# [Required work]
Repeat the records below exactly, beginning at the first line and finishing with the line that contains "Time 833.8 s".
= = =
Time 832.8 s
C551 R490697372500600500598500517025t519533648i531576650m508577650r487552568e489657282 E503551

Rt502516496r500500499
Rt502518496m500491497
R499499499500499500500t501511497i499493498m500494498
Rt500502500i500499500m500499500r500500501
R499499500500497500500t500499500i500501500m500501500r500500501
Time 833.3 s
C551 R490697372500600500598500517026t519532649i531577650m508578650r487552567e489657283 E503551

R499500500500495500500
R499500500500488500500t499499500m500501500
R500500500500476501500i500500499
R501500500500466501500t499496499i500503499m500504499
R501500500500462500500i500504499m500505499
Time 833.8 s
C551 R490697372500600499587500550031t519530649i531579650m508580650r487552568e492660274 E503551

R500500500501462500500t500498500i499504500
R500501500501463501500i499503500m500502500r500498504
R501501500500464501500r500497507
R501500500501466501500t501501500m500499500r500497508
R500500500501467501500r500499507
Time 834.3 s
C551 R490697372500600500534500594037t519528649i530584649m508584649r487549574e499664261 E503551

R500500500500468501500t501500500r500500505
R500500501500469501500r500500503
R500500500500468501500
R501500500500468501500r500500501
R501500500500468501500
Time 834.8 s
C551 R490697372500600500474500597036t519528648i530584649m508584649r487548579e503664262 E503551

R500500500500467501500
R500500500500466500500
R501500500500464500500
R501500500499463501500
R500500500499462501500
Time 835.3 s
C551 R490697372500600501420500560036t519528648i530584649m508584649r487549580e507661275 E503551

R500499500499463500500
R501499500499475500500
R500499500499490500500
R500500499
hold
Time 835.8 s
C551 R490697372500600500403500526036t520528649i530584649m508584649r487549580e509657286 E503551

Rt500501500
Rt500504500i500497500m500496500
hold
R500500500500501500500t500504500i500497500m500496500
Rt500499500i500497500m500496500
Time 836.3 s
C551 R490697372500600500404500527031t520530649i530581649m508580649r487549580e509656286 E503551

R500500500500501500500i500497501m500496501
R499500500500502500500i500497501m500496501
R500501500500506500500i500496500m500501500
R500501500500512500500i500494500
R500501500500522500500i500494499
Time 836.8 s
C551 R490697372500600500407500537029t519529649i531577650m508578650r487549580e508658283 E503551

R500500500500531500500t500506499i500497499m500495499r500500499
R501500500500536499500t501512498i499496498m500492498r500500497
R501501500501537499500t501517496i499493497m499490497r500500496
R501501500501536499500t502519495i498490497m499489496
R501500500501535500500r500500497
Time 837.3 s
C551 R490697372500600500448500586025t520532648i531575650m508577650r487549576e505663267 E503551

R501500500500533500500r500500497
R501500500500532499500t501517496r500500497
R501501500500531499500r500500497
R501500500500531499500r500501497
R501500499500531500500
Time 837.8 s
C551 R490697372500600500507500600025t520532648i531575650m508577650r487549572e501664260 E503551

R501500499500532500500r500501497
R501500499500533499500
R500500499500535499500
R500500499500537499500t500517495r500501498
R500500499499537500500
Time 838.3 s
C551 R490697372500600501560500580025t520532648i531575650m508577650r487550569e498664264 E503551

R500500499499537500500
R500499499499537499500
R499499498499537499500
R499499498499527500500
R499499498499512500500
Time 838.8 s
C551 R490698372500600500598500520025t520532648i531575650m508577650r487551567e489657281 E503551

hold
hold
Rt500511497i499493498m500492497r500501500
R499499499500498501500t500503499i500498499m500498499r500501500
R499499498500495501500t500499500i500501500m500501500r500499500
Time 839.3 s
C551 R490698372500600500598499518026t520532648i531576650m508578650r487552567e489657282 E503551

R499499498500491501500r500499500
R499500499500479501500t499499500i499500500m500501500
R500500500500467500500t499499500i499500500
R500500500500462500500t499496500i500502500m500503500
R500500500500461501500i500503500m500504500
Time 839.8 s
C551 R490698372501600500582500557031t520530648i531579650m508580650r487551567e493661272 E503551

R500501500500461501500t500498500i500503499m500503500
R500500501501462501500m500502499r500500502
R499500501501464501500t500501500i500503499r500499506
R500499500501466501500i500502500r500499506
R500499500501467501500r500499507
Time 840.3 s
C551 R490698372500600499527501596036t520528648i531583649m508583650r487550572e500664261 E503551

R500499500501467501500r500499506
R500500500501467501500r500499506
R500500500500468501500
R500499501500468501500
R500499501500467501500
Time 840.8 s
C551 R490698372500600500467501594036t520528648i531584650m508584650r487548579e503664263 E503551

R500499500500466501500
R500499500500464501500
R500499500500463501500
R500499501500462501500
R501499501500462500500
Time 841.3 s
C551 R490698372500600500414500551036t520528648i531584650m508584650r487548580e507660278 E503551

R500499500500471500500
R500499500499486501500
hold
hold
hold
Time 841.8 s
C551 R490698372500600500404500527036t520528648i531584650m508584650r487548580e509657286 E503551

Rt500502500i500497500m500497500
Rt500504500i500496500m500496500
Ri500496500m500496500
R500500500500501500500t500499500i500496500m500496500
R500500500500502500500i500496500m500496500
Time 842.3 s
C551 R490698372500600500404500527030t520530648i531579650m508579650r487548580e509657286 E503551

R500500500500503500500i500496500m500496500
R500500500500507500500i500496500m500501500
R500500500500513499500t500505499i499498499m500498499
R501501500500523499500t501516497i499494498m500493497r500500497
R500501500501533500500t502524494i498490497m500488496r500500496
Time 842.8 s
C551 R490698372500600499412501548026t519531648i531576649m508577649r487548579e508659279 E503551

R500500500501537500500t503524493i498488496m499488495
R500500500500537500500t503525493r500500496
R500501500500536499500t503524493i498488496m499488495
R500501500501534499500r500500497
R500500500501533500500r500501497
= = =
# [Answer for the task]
Time 832.8 s
C551 R490697372500600500598500517025t519533648i531576650m508577650r487552568e489657282 E503551

Rt502516496r500500499
Rt502518496m500491497
R499499499500499500500t501511497i499493498m500494498
Rt500502500i500499500m500499500r500500501
R499499500500497500500t500499500i500501500m500501500r500500501
Time 833.3 s
C551 R490697372500600500598500517026t519532649i531577650m508578650r487552567e489657283 E503551

R499500500500495500500
R499500500500488500500t499499500m500501500
R500500500500476501500i500500499
R501500500500466501500t499496499i500503499m500504499
R501500500500462500500i500504499m500505499
Time 833.8 s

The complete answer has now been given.